香菇肉燥 Minced Meat with Mushroom
材料(约6人份)Ingredients (Approx. 6 servings):
猪搅肉 Minced meat    300 g
香菇 Mushroom            8 nos(洗净,泡发后切丁 Rinse, soak to rehydrate and cut into small cubes)
小红葱 Shallot              4 nos(切碎 Chopped)
蒜头 Garlic                     1 nos(切碎 Chopped)

调味料 Seasonings:
蚝油 Oyster sauce          2 tbsp
酱油 Light soy sauce      2 tbsp
黑酱油 Dark soy sauce  2 tsp
麻油 Sesame oil               2 tsp
绍兴酒 Shaoxing wine   2 tsp
白胡椒粉 White pepper powder   1 tsp
水 Water                          100 ml(香菇水Mushroom water 50 ml+清水 Plain water 50 ml)
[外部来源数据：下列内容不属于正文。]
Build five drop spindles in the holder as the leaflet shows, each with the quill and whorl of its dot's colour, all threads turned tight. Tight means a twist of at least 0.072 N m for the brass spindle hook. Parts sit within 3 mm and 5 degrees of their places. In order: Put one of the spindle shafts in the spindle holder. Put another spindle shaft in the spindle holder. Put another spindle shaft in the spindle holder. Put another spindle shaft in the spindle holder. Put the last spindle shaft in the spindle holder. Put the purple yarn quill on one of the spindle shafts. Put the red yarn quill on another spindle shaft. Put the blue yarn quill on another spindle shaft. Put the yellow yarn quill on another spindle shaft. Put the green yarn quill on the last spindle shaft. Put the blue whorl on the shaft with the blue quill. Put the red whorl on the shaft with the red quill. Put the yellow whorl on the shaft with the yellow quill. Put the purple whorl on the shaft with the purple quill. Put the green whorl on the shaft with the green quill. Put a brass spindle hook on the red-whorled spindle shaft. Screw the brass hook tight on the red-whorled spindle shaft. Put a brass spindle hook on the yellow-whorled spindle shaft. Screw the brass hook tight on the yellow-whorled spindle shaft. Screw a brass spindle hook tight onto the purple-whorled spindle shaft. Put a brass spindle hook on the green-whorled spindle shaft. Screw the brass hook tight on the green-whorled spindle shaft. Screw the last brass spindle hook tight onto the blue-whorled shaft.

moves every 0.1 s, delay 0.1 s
玉米淀粉 Corn starch      适量 Some

做法 Method:
  1. 热锅下油,爆香小红葱和蒜米,加入香菇丁翻炒,再加入猪搅肉。Heat the wok with some oil, saute the chopped shallots and garlic, add in mushroom cubes and minced meat.
  2. 倒入调味料,焖煮至猪肉变熟,勾芡,即可盛起。Pour the seasonings in and cook til the minced meat is cooked. Add in corn starch water to thicken the sauce.